What would Jason say if he knew? That Theo and Linda were on that bridge because of Alexa. That Alexa’s stupid, childish dreams had probably killed their parents. Maybe Jason had the right idea. Better to disengage and self-destruct and be a callous jerk than to try to involve anyone else, to tether your expectations to other people. And what would Jason say if he found out that the meeting with Ms. Reeve and Ms. Cline had been Alexa’s idea, that it really was all annoying, type A, goody-goody Alexa’s fault? She had rebelled wrong. She’d insisted on getting her parents to officially sign off on her plans, and now they’d suffered for it. Jason hadn’t even thought to ask why his parents were on the Tobin that afternoon, but Alexa nonetheless felt like she was lying. She felt like a sneak, like a criminal.

Still, she wanted Jason next to her, helping her. Even if a big, terrible secret was hovering between them, she needed her brother, whatever comfort he could provide. But they’d barely spoken since that Labor Day weekend a year ago. He’d reverted into the same bad, jaded, hazy Jason from before. And as much as Alexa knew Jason might never forgive her for what she’d done to their parents, she wasn’t sure she could ever forgive Jason for his distance, his coldness. Alexa was indeed very much alone as she sat in the waiting room, looking at Scott, who was now rocking back and forth, one knee bouncing up and down, the laces on his beat-up sneaker thwacking away.

She wasn’t sure why, but she reached a hand out and placed it on Scott’s shoulder, gave it a little reassuring rub. He stopped rocking and looked up at her, gave her that same weary, sheepish crinkle of a smile.

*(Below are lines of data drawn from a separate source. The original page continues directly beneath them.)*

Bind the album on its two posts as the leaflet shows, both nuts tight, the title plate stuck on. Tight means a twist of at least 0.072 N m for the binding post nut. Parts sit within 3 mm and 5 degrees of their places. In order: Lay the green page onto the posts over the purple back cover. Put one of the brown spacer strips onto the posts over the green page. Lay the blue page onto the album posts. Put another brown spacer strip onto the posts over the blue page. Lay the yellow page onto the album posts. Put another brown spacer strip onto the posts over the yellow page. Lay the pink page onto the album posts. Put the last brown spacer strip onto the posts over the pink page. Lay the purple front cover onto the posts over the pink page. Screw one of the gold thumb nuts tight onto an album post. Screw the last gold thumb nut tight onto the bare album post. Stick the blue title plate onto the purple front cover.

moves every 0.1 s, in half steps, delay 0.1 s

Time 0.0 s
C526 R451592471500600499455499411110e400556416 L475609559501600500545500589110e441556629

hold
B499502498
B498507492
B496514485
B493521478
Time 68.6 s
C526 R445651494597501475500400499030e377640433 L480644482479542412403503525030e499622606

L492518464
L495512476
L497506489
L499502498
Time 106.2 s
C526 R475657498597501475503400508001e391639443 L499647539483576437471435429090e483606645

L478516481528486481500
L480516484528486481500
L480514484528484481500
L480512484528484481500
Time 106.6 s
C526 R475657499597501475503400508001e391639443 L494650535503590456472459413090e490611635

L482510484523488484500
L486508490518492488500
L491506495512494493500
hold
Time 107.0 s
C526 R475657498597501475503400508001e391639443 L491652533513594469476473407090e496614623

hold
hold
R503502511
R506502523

Alexa smiled back and Scott sat up, rubbed his eyes. “Should we see if Dolores Umbridge over there can tell us anything new?” he asked, gesturing toward Mary Oakes. Alexa was about to say yes, but then Mary Oakes turned and disappeared once again behind the swinging doors. “Great,” he said with a sigh.

Scott pulled his hood up and leaned his head back against the wall. Alexa sat back too, staring up at the stained white ceiling. They sat there like that in silence, the panic of the scene around them fading just for the moment.

After a minute or two, Scott sat up and turned to Alexa. “So wait, like, not even a prom?”

And they both laughed, together.





Chapter Four


    Scott



SCOTT AND AIMEE had been dating for about a year when Aimee started seriously talking about colleges. It was the beginning of her junior year and Scott’s sophomore year, and though Scott had always known this was coming, that Aimee would eventually start to make plans for leaving Boston—and him—behind, it still shocked him how sad and scared it made him feel when the day actually arrived. The thud of what he always knew would someday happen: that people were going to leave and he’d be stuck in Newton, with his parents, just like they had been stuck in Newton with their parents. But he tried not to show it, listening to Aimee as she listed dream schools and safeties, maybe nodding a little more enthusiastically when she mentioned schools that were closer to home.